A Review Energy conversou com Einar Tribuci, sócio da Tribuci Advogados, para saber sua opinião sobre as mudanças que o PL5829 trará à área de geração distribuída no Brasil do ponto de vista jurídico e regulatório.

1.O mercado de energia renovável no Brasil tem crescido significativamente nos últimos anos, trazendo muito desenvolvimento e investimentos para o país. Do ponto de vista regulatório, quais pontos ainda devem ser aprimorados para tornar esse mercado mais dinâmico e atraente para os investidores?

Acredito que o grande crescimento nos últimos anos seja relativo, se comparado com a potência instalada por outros países que estão à frente do Brasil no ranking mundial; o fato é que quando você sai do zero qualquer crescimento anual é superior a 100%. Considero que o mercado poderia ter crescido muito mais se leilões planejados anteriormente não tivessem sido cancelados, neste caso não estaríamos sofrendo uma crise elétrica na intensidade em que estamos vivenciando. 

 

Do ponto de vista regulatório considero que falta por parte da nossa agência regulatória ser um pouco mais célere em relação a toda a inovação tecnológica pela qual a matriz energética a nível mundial está passando. Diversas novas tecnologias estão surgindo, como por exemplo baterias, hidrogênio verde, projetos híbridos, entre outros, que precisam ser estudadas e inseridas em nossa matriz energética.  

A retirada do desconto de 50% na tarifa do sistema de distribuição para energia renovável pode vir a desacelerar um pouco o crescimento, já que a partir do próximo ano esse benefício deixará de existir. Esse era um pleito das outras fontes que argumentam que esse incentivo inicial foi suficiente para gerar competitividade, no entanto, na minha opinião, sempre se deveria beneficiar as fontes renováveis.

2.Neste momento se discute muito a questão da crise hídrica devido ao baixo nível das reservas hídricas, o que gera um aumento nas tarifas. Diante desse quadro, que medidas têm sido discutidas para reduzir esse impacto nas tarifas do consumidor brasileiro?

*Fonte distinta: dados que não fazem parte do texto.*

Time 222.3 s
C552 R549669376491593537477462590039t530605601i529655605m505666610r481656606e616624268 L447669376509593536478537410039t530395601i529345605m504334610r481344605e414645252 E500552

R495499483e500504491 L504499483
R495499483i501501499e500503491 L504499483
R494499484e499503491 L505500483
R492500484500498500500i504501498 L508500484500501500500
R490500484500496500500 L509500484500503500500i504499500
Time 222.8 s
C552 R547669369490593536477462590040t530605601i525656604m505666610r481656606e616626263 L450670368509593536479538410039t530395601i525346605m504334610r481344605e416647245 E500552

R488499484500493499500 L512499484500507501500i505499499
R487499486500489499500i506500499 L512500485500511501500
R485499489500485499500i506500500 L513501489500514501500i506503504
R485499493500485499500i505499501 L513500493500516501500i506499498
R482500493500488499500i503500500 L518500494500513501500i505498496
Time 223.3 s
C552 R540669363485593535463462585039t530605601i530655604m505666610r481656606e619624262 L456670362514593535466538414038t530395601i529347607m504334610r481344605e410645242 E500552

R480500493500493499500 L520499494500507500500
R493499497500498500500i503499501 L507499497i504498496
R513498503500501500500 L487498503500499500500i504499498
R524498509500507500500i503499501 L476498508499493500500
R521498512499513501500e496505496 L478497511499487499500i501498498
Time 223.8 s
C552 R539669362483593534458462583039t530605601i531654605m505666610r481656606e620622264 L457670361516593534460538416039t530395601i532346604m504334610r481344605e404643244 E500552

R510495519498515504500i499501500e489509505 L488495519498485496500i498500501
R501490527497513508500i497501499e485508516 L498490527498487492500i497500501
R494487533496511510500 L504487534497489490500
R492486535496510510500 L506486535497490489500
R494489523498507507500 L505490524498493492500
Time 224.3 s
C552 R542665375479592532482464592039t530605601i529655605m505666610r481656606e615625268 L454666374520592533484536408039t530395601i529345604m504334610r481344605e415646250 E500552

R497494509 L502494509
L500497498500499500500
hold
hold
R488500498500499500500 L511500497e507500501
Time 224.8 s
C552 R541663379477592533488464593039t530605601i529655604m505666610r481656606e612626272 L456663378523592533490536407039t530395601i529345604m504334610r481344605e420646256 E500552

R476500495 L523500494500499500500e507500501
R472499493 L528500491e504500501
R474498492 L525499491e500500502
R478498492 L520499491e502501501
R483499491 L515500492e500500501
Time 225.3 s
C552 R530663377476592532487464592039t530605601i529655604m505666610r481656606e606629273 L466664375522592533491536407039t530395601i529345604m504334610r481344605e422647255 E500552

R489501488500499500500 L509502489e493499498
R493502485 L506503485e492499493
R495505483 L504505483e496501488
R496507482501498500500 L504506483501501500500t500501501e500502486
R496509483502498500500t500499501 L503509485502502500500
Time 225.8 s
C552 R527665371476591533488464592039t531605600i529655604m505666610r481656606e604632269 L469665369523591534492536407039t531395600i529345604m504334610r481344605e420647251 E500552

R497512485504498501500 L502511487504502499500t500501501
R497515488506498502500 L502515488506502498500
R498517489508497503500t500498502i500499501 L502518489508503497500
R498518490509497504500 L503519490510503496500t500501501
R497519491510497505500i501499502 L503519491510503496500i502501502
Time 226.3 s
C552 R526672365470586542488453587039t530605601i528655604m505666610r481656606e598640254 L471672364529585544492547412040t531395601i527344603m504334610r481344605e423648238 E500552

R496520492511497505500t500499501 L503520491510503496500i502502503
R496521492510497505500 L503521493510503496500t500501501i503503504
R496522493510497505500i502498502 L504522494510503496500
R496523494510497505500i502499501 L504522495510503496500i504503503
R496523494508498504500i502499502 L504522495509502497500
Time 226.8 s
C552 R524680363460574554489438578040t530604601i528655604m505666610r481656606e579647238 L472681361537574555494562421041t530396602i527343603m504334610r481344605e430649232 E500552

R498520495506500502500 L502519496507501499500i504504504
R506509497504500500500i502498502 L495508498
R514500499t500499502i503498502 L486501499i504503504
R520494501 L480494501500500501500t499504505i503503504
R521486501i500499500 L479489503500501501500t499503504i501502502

O governo tem se preocupado em evitar um blackout, mas não em relação a tarifas; para isso está promovendo leilões para térmicas que contam com lastro e garantia física imediatos. Não vejo medidas no sentido de limitar ou reduzir a conta de energia dos brasileiros.

 

3.A geração distribuída tem ganhado muita força nos últimos anos no Brasil e tem apresentado opções de redução de custos para os usuários. Atualmente se discute a aprovação do PL 5829/2019 que atribui segurança jurídica e regulatória ao setor de geração distribuída no Brasil; como um empresário do setor, quais benefícios você acredita que a aprovação do PL poderia trazer para o mercado?

 

Eu considero que a aprovação do PL5829 traz segurança jurídica principalmente ao setor de geração distribuída, logo, deverá ocorrer uma injeção de energia na nossa matriz energética mediante investimento privado tanto em projetos rooftop quanto em projetos remotos de micro e mini geração limitados a 5 MW. O PL5829 permitirá a constância no crescimento nesse setor que alcançou, neste mês, 7 GW e, que com certeza ajudará a toda a nação.

 

Esse setor apresentou um crescimento importante mesmo diante dos últimos anos atípicos; do aumento de CAPEX; aumento cambial e do aumento dos próprios preços promovidos pelos fabricantes chineses. A segurança jurídica permitirá que todo esse avanço não seja paralisado devido ao receio em relação ao direito adquirido sobre a compensação da energia gerada.

 

4.Apesar da pandemia o setor das energias renováveis continuou crescendo nos últimos anos, qual é sua visão para o futuro das energias renováveis? Há previsão para novas normas regulatória que modernizem o setor?

 

Eu considero que muita coisa está acontecendo no setor e, não devemos diminuir o crescimento da energia renovável no Brasil; neste momento, existe, por exemplo, o planejamento de um projeto de incentivo para o hidrogênio verde.

Há uma abertura gradual do mercado para que consumidores de até 500 kW possam acessar o mercado livre e, é inevitável que esse mercado, em algum momento, seja aberto para que os consumidores de energia possam optar por fornecedores que não seja unicamente a distribuidora.

Considero que muita coisa está acontecendo na área e esses temas estão em discussão na ANEEL, que é um órgão admirável pela sua excelência técnica. A questão é o timing com que tudo vai acontecendo e como deve ser planejado.